Eric got two walks yesterday, because David and Scott took him out in the evening. He loves walks. He likes to sit up in his stroller and look around. In fact, we've been using the sling less when we go out, he and I, because he finds it too confining and fusses. I think he may start to like it better again when he has enough head control that he can ride in it facing outward, so he can see the world. Soon, I think, he'll be able to do that. In the meantime, we've become stroller people.
Julie asked me Friday whether I had considered re-lactation. She had been prompted to ask by a friend who is doing EBF with her daughter (EBF: extended breastfeeding, which means into the second and third year--and for some folks, even beyond that) and is very involved with La Leche. Here is what The Nursing Mother's Companion by Kathleen Huggins, the best book on breastfeeding I know of, says about relactation:
For various reasons, a mother may want to begin nursing after initially starting her baby on the bottle, or to resume nursing after weaning her baby. In general, the less time that has elapsed since weaning, the more likely bringing back a full milk supply will be.... Always critical to milk production is frequent and regular stimulation and emptying of the breast. This means that either a vigorous nursing infant or a fully automatic electric breast pump should be draining each breast at least every two and a half hours... A medication that has been used to stimulate milk production is Reglan....

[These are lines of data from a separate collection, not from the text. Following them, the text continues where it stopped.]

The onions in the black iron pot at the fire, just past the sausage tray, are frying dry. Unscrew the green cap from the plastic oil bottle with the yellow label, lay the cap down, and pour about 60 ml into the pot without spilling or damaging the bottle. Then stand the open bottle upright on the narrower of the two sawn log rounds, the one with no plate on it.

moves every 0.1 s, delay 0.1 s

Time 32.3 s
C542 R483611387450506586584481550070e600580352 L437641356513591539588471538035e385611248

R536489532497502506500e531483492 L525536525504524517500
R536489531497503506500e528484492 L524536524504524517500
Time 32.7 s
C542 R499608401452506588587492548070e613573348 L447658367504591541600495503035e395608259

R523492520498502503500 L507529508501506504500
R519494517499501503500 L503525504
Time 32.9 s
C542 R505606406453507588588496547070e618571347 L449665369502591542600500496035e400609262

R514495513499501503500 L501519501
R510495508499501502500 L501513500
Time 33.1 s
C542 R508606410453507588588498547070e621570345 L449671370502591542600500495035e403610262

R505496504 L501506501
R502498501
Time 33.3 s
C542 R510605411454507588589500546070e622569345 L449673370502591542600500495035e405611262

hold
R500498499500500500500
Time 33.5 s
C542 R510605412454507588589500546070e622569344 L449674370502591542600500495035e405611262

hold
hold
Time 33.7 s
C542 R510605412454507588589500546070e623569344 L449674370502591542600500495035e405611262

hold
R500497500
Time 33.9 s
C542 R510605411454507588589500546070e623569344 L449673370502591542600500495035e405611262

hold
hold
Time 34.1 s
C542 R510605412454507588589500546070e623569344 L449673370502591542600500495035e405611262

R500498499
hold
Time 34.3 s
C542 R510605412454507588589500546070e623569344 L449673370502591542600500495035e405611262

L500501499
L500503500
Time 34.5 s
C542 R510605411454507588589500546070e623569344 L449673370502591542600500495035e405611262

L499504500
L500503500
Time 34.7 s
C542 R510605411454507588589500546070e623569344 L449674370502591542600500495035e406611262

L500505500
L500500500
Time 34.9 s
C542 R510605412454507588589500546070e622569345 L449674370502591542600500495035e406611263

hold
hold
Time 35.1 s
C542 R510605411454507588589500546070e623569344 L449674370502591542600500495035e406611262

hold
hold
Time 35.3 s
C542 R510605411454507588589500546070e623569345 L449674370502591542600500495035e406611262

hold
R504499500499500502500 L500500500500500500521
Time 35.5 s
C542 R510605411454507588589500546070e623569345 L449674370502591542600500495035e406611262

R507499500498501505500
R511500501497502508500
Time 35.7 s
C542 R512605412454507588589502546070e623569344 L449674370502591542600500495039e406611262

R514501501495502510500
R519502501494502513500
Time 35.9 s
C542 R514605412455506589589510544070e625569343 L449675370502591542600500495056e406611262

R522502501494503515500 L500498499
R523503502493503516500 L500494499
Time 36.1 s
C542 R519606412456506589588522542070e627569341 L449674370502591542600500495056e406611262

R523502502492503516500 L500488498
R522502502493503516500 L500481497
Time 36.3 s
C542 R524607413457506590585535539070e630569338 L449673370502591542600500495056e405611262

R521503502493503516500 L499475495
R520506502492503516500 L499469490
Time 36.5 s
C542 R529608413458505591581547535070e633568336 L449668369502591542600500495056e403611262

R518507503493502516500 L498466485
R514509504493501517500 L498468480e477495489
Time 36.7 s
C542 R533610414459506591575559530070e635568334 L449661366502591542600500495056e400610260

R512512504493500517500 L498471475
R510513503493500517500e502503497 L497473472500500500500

I have, indeed, thought about trying re-lactation now that Eric is bigger and stronger. But relactation rarely results in a full milk supply for any woman, and there has been no miracle here in the last eight weeks: my nipples are still inverted, my breasts are still enormous, I still can't take Reglan, and I figure, if I couldn't sustain an existing milk supply pumping, I'm not likely to be able to create one. And I don't have a "vigorous nursing infant"; I have Eric. I figure the attempt to re-lactate would involve feeding Eric at the breast with a nursing supplementer (the little tube at the boob) to try to get him to figure out how to nurse, then pumping every couple of hours as well. My judgment is that to make the attempt would be to re-introduce a source of stress into my and Eric's life with very little chance of any reward for our efforts, culminating in a replay of our final four or five days of pumping and fingerfeeding, still the most hellish and painful days of my life. No thank you. Eric is thriving, I'm thriving, and we are basking in the pleasure of a string of happy days. Gee, I think I'll re-introduce massive sleep deprivation; frustrating, cumbersome, slow, and messy feedings; and weeping. Just what our daily routine needs.